Nesse sentido, sua relevância assinala para o fato de que a “realidade é
historicamente construída, o conhecimento científico faz parte dessa construção” e não
pode ser “compreendido como meramente instrumental” (NASCIMENTO; SOUZA;
CARNEIRO, 2011, p. 225). Tal consideração sinaliza para a formação de professores a
importância de se proporcionar reflexões de cunho teórico-epistemológico, em especial no
que tange as singularidades características dos processos internos e externos que
possibilitaram a constituição das ciências de referência.
Com vista a fomentar esse debate, o presente estudo é um Relato de Experiência
(RE) que problematiza a disciplina História e Epistemologia das Ciências da Natureza no
contexto do Programa de Pós-Graduação em Educação em Ciências e Matemática da
Universidade Federal de Goiás (PPGECM/UFG). A disciplina foi ministrada por três
docentes, sendo um professor com formação em Física e duas outras professoras, com
formação em Biologia e Química respectivamente.
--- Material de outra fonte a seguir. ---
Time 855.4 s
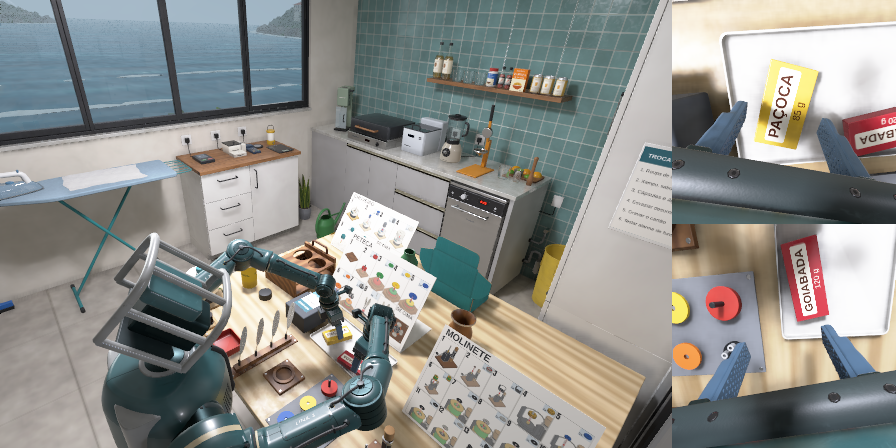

Essa multiplicidade de áreas trouxe um diferencial que enriqueceu as discussões,
haja vista a geração de possibilidades de compreensão das distinções epistemológicas que
transversalizam cada uma dessas ciências. Assim, o trabalho objetiva relatar e discutir as
percepções, reflexões e contribuições da disciplina para a formação continuada de
professores de Ciências da Natureza.

METODOLOGIA
Aproximando-se com os estudos descritivos, este relato descreve os fenômenos a
partir de possíveis estabelecimentos de relações da ação (GIL, 2008). De acordo com
Mussi, Flores e Almeida (2021), este tipo de produção científica deve conter descrições
informativas, referenciadas, dialogadas e críticas para se tornarem relevantes no meio
acadêmico tanto para discentes quanto docentes.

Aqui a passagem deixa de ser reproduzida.